= Newington Workhouse =

Workhouse in Walworth, London, England

Newington Workhouse was an institution for indoor relief of the poor at 182 Westmoreland Road, (now Beaconsfield Road), Walworth, London, in what is now the London Borough of Southwark. It became the Newington Lodge Public Assistance Institution in 1930, and was converted into social housing in 1948. The building was demolished in 1969.

==History==
The workhouse was built in 1850 in the hamlet of Walworth to replace an older workhouse belonging to the parish of St Mary Newington first opened in 1734. The 1850 building was originally intended to be an industrial school. The site was taken over in 1868 by the St Saviour Poor Law Union and became an infirmary.

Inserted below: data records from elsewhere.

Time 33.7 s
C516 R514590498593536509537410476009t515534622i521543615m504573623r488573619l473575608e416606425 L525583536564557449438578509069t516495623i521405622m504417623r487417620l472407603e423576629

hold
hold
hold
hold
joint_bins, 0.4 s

The Local Government Act 1929 abolished the workhouse system, and in 1930 Newington Workhouse became the Newington Lodge Public Assistance Institution, until the Poor Laws were repealed in 1948. It then continued to be used as social housing by London County Council Welfare Department. In 1961 it held "266 women and children from 72 fragmented families". The building was demolished in 1969 and replaced by the Aylesbury Estate.

The records of the institution are now held in the London Metropolitan Archives.

==Cultural significance==
The comic actor Charlie Chaplin spent a short time in Newington Workhouse in 1896.

The 1966 television play Cathy Come Home depicted the living conditions in Newington Lodge.